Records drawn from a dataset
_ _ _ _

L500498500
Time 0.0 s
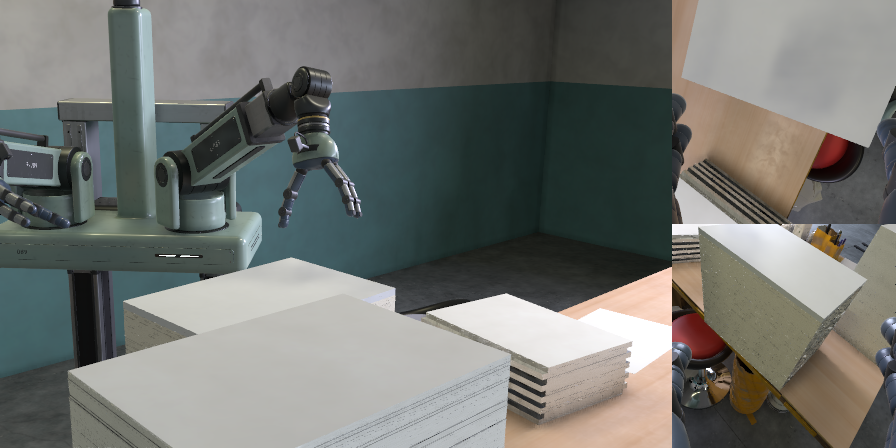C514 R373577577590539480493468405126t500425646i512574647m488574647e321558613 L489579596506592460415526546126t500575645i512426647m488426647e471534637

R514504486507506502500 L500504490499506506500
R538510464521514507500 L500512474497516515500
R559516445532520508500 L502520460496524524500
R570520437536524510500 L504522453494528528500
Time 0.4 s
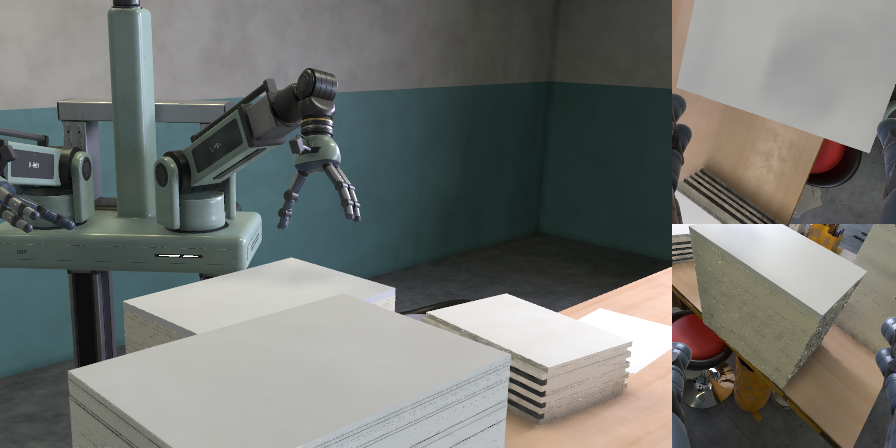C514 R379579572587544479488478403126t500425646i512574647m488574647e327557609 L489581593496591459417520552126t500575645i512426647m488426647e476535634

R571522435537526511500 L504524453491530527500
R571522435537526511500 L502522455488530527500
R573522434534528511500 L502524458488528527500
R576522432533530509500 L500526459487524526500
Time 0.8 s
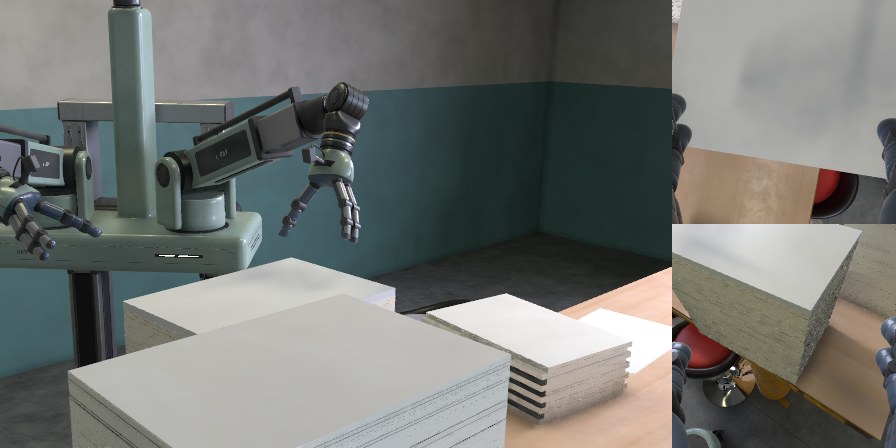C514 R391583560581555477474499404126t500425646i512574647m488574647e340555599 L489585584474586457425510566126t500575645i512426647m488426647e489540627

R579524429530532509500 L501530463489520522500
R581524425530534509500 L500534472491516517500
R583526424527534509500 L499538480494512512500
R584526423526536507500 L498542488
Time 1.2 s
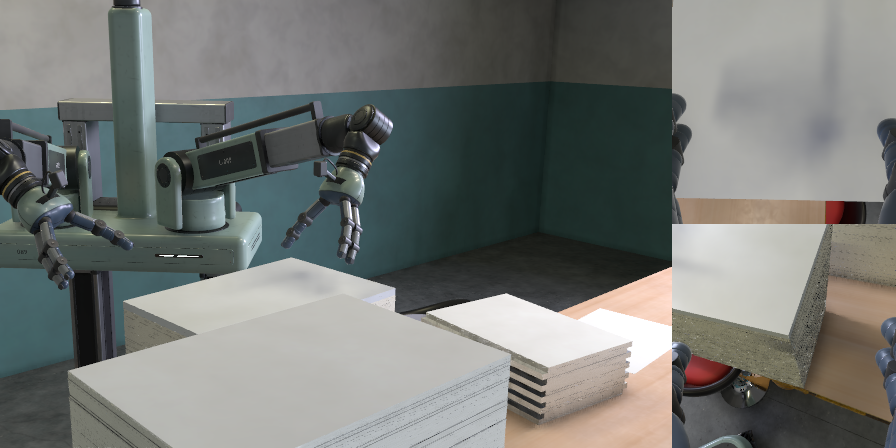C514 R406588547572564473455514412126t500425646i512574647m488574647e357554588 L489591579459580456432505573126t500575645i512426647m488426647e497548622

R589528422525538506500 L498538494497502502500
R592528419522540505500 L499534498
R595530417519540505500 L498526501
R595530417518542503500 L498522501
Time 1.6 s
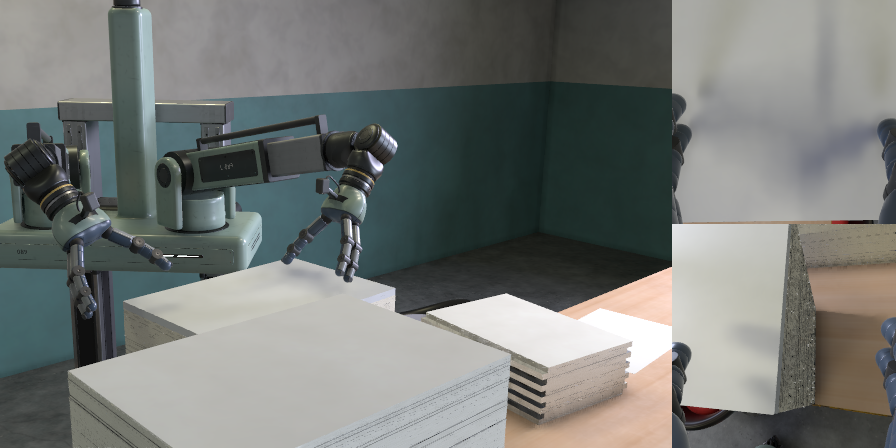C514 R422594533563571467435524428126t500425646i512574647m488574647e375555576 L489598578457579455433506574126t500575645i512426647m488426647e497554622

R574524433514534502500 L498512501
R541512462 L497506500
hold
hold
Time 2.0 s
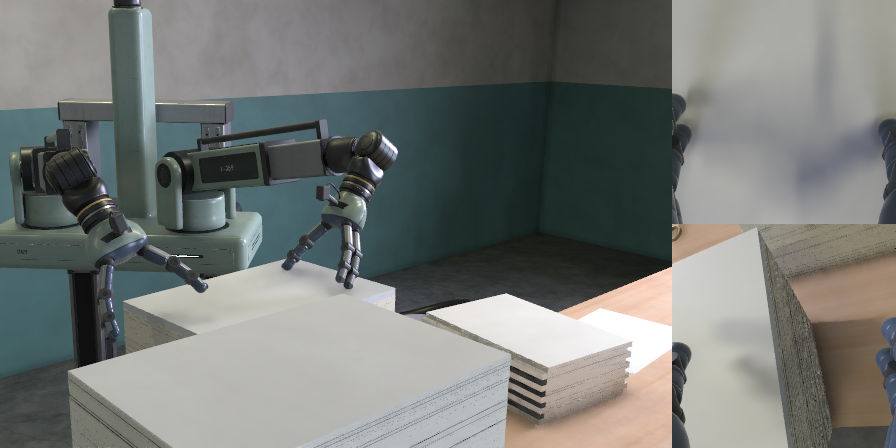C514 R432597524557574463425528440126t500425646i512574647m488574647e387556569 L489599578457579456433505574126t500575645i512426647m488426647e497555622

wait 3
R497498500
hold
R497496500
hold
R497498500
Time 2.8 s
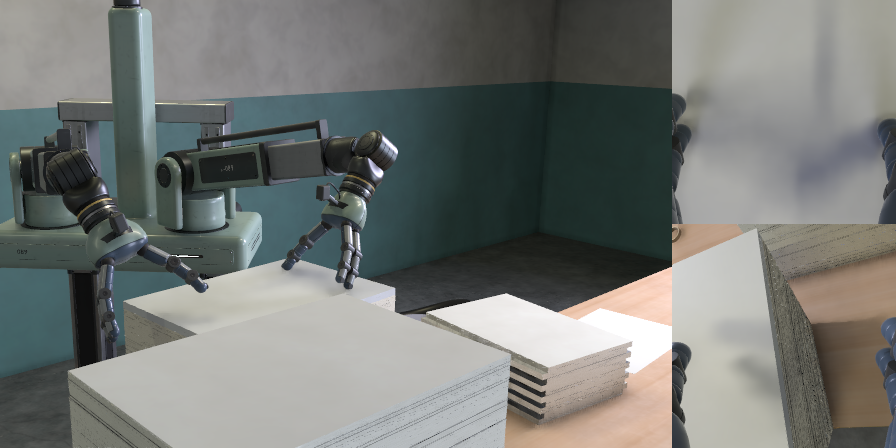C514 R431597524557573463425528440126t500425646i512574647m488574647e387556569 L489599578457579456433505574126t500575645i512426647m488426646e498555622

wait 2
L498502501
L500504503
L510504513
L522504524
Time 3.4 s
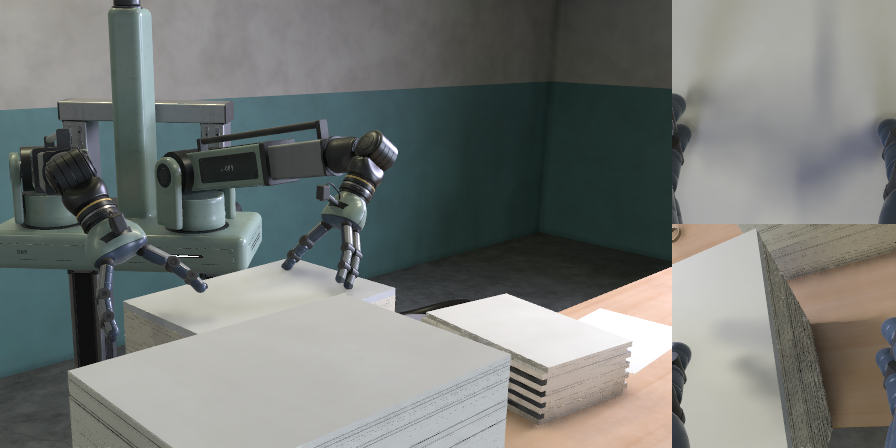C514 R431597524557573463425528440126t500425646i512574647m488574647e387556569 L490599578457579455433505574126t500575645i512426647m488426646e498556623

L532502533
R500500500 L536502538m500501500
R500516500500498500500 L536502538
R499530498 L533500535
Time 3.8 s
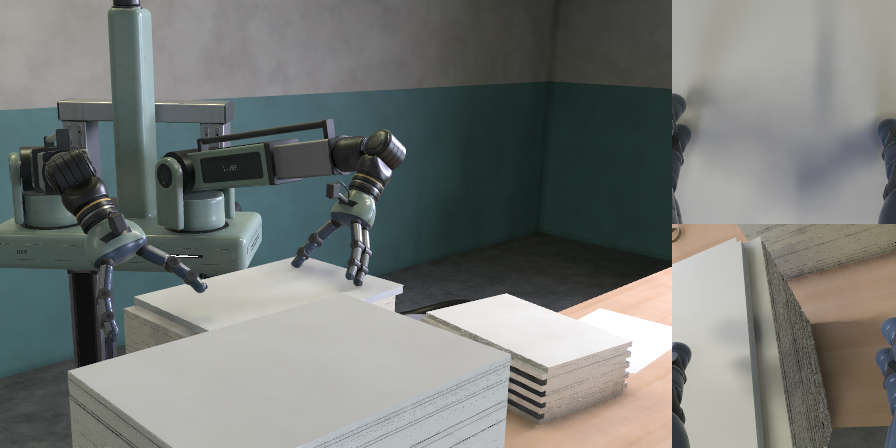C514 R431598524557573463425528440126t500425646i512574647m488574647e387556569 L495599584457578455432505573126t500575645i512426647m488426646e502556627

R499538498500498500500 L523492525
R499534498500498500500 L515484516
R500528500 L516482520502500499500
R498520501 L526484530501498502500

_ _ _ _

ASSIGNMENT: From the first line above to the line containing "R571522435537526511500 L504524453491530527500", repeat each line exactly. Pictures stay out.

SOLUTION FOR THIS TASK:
L500498500
Time 0.0 s
C514 R373577577590539480493468405126t500425646i512574647m488574647e321558613 L489579596506592460415526546126t500575645i512426647m488426647e471534637

R514504486507506502500 L500504490499506506500
R538510464521514507500 L500512474497516515500
R559516445532520508500 L502520460496524524500
R570520437536524510500 L504522453494528528500
Time 0.4 s
C514 R379579572587544479488478403126t500425646i512574647m488574647e327557609 L489581593496591459417520552126t500575645i512426647m488426647e476535634

R571522435537526511500 L504524453491530527500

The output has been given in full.